ROANOKE TIMES

                         Roanoke Times
                 Copyright (c) 1995, Landmark Communications, Inc.

DATE: SUNDAY, September 25, 1994                   TAG: 9409260056
SECTION: VIRGINIA                    PAGE: D-11   EDITION: METRO 
SOURCE: 
DATELINE:                                 LENGTH: Medium


IN VIRGINIA

Thriving marijuana crop found

POQUOSON - Authorities have found a stand of 59 marijuana plants in the Plum Tree Island National Wildlife Refuge. Investigator C.W. Buffington called the find `the most I've ever found in my 20 years.''

The smallest of the plants was 8 feet tall, and many were 14 feet tall. Police have suspects and are continuing to investigate, Buffington said.

Officers stuffed the leaves and branches of the marijuana into 22 plastic garbage bags for shipment to the Virginia Division of Forensic Science's Tidewater Laboratory in Norfolk, where they will be weighed.

Because of the large amount, the marijuana probably was intended for sale, Buffington said.

``They'd have to stay high 24 hours a day for a month to smoke all of this,'' he said. ``They're good, healthy marijuana plants that apparently had been watered and fertilized.''

- Associated Press

2 boys face charges in burning of child

HOPEWELL - Two boys, ages 9 and 11, will stand trial next month for allegedly dousing a 3-year-old boy with gasoline and setting him on fire.

Tony Dillhoff was released from the Medical College of Virginia Hospitals on Friday after suffering second- and third-degree burns on his back, arms and legs.

Tony's aunt was baby-sitting Monday evening when the incident occurred in an alley behind the Dillhoff home.

Kenny Dillhoff, 13, heard shouting, turned and saw flames where his little brother had been moments before. Kenny jumped on his brother, rolling him over several times in the gravel to put out the fire.

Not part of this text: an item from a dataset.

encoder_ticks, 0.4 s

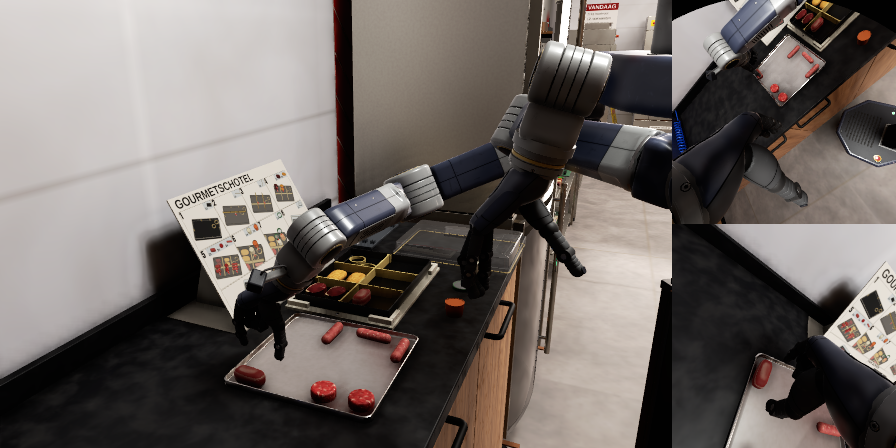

Petitions charging the 11- and 9-year-olds with aggravated malicious wounding and aggravated malicious bodily injury by caustic or explosive substance were issued Wednesday.

An Oct. 14 trial date was set when the boys, whose names are being withheld because they are minors, appeared in Hopewell Juvenile and Domestic Relations Court.

The 11-year-old has been placed in the Crater Detention Center. The younger boy was released to the custody of his parents.

- Associated Press

Man gets 40 years for 1991 crime spree

ALEXANDRIA - A Washington man was sentenced Friday to 40 years in prison in connection with a November 1991 crime spree through Prince William County and the District of Columbia.

Earl Fitzgerald, 48, was sentenced in U.S. Circuit Court in Alexandria.

Fitzgerald was convicted Aug. 25 on charges of kidnapping, use of a firearm during a crime of violence, possession of a firearm by a felon and possession of an unregistered, sawed-off shotgun.

He also received five years of supervised release.

According to court records, Fitzgerald's two-day crime spree began Nov. 30, 1991 in Prince William County. During the course of the crime spree, Fitzgerald committed four armed robberies, prosecutors said.

While fleeing police, Fitzgerald abducted a taxicab driver, prosecutors said.

Two Washington women were killed in a traffic accident caused by the fleeing Fitzgerald.

- Associated Press

Peanut research unit closing to get review

SUFFOLK - Agriculture Secretary Mike Espy has promised to review a decision to close Virginia's only federally funded peanut research operation.

In February, the Department of Agriculture said the unit, part of the Virginia Tech Agriculture Research and Extension Center in Suffolk, would be closed Sept. 30.

But U.S. Sens. John Warner, R-Va., and Charles Robb, D-Va., and Reps. Norman Sisisky, D-Petersburg, and Robert C. Scott, D-Newport News, met with Espy on Wednesday and persuaded him to take another look at the decision.

``It was better than a flat-out `No,''' said Morris Porter, director of the 11-person USDA research team at the unit. ``We've been hanging on this limb since February. We're ready for something.''

The unit is one of 19 across the country targeted for closing because of federal budget cuts. But state officials contend that its work is vital to peanut growers in Virginia and North Carolina.